Leveraging Zendesk-s communication features, they can send phishing emails disguised as legitimate customer support messages. These emails often include malicious links or attachments to lure victims into clicking.

https://hackread.com/zendesk-subdomain-registration-abused-phishing-scams/

Heimserver-Betriebssystem: Updates beheben Sicherheitslücken in Unraid

Angreifer könnten die Lücken ausnutzen, um dem UnRAID-Admin eigenen Javascript-Code oder bösartige Plug-ins unterzuschieben. [..] Alle Sicherheitslücken sind in der Anfang Januar veröffentlichten neuesten Major-Version 7.0.0 und in einem Bugfix-Release für die Vorgängerversion behoben.

https://heise.de/-10253366

Researchers say new attack could take down the European power grid

Late last month, researchers revealed a finding that-s likely to shock some people and confirm the low expectations of others: Renewable energy facilities throughout Central Europe use unencrypted radio signals to receive commands to feed or ditch power into or from the grid that serves some 450 million people throughout the continent.

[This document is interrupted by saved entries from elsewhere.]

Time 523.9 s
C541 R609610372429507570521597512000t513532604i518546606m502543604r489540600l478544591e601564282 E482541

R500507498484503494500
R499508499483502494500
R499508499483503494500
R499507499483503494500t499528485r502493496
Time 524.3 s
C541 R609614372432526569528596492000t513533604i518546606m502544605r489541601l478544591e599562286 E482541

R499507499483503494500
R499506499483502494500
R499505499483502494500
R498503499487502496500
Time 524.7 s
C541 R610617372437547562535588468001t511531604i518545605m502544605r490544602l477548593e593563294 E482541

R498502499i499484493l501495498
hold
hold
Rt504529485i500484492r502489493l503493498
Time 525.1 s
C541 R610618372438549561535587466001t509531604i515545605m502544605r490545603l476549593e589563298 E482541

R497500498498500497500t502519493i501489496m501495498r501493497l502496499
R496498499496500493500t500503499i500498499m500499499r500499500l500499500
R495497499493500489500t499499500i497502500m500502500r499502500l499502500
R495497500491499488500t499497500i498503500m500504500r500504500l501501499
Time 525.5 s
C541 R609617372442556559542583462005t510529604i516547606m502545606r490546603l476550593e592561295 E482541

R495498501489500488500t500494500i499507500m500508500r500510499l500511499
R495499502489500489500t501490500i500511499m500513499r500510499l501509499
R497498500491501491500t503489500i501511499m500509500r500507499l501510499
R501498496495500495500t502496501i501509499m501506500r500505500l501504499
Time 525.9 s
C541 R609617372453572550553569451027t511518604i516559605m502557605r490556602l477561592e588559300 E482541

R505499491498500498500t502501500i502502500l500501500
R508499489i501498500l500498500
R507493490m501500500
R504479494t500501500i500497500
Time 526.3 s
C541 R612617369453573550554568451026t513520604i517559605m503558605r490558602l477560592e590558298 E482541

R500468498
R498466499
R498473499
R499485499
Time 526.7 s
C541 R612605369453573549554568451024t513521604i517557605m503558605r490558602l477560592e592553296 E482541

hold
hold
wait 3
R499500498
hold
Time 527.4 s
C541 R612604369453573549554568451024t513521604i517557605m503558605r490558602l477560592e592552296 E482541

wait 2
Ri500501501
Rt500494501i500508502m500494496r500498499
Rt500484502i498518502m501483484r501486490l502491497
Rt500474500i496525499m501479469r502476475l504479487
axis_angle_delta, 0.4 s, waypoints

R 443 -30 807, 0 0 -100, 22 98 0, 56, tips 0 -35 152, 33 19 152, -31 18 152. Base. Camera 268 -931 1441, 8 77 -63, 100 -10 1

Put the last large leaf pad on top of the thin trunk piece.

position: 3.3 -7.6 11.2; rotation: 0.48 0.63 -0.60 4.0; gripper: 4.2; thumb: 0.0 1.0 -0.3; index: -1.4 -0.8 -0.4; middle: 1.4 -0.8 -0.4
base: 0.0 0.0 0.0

https://arstechnica.com/security/2025/01/could-hackers-use-new-attack-to-take-down-european-power-grid/

Telegram captcha tricks you into running malicious PowerShell scripts

Threat actors on X are exploiting the news around Ross Ulbricht to direct unsuspecting users to a Telegram channel that tricks them into executing PowerShell code that infects them with malware.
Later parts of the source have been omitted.